Monday, March 1, 2021

The First Blooms



Hello, friends.  Last week, for a dinner, I made salad with recently harvested kale, baked some of our sweet potatoes, pulled a bag of turnips from the freezer for J, and steamed asparagus.  I've been regularly taking empty canning jars out to storage, as we use them up.  The canned and frozen produce from our garden is providing a good portion of our meals, which is as it should be during the winter.  We're still getting plenty of rain, but Tuesday was sunny and in the 60's, so I cleaned up the porch, swept the walk, pruned butterfly bushes, pomegranates and roses, and cleaned up a portion of a flower bed.  I also winter sowed marigolds, sunflowers, lettuce and spinach.  Here and there, spring cleaning urges are beginning, and I've been  tackling some small areas.

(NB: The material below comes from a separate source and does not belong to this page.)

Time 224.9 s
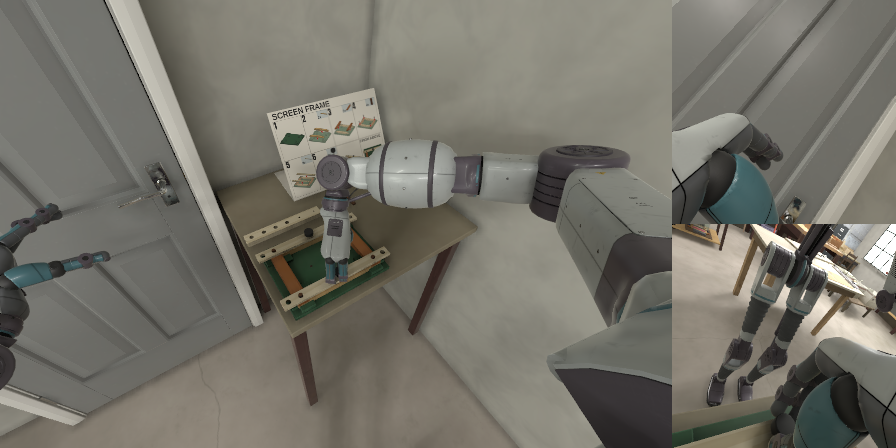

I was able to hang out three loads of laundry.  J requested an apple pie, which used the last canned apple pie filling in storage.  Hummus was made for lunches.  I weeded the asparagus patch on a warm day, and J planted onions, a mix of red, yellow and white.  While cleaning up the asparagus patch, I pulled three wild onions, and added them to the broth bag in the freezer.  For a dinner, I made pasta sauce, which used our canned tomatoes and summer squash, fresh rosemary and frozen basil.  Garlic was used in the sauce and a winter salad with our mixed greens.  I sanded all the screw heads in the workshop walls which our son mudded last weekend, and J installed the vent and ventilation fan.  We figured out the remainder (hopefully) of what we need to buy for the workshop, and I used my Lowes cc to get 5% off, which will get paid off when the bill arrives.  




On the way to meet my sister, I picked up a requested library book.  I redeemed a $4 reward at Food Lion, and got gas for .06 less than locally, which saved .50.  M gets Smithsonian magazine, and knows I enjoy it, so he let me read it before he did.  Some bananas bought recently did not want to ripen, so I put them in a paper bag with an apple, and they finally ripened.  Popcorn was made for a snack one night.  I harvested more oregano than needed, and dried the remainder.  For a dinner, I pulled our butter beans from the freezer.  I intentionally made extra brown rice, and the next night made fried rice with frozen mixed vegetables and leftover roasted asparagus.  Yogurt was made, and a bag of pureed pumpkin was used to make dog treats.  I cut them in half to keep the pups calories down, and they don't seem to mind a bit.  A few years ago, I read Compost Everything by David the Good, which was an interesting read.  I've recently found his blog and youtube channel, which has really inspired me to try some things to make better soil.  Though J and I have gardened for decades, by ourselves and together, we still have some serious challenges in the garden.  I really believe building healthier soil will make a big difference.  As a start, I pulled all the brown comfrey leaves in the garden, and started a bucket of compost tea.




I weeded carrots and beets, and thinned the carrots.  The pups are getting the smallest ones.  I enjoyed some fresh, and in a salad.  The carrot greens will all be going in the vegi broth bag.  A loaf of raisin zucchini bread was pulled from the freezer.  Sunday morning, I felt like sweet potato pancakes, so before I set out on my walk, I put a few of the smallest ones on to boil, and made pancakes when I returned, using some milk that was starting to sour.  I recently bought two sets of sheets, the first new ones I've bought in around 30 years.  During that time, I picked them up at thrift stores, and enjoyed mixing and matching sets, but many have been tearing.   I bought good quality new ones, one flannel, and the other summer weight organic cotton, which should last for many years.  Both were on sale, as is typical this time of year.  I got 5% back through Swagbucks for one set.  More fruit trees and shrubs were pruned.  The first of the hellebores and daffodils began blooming, and the first of the wintersown containers has sprouted.  I do believe spring can't be too far away.  Wishing you a most lovely week.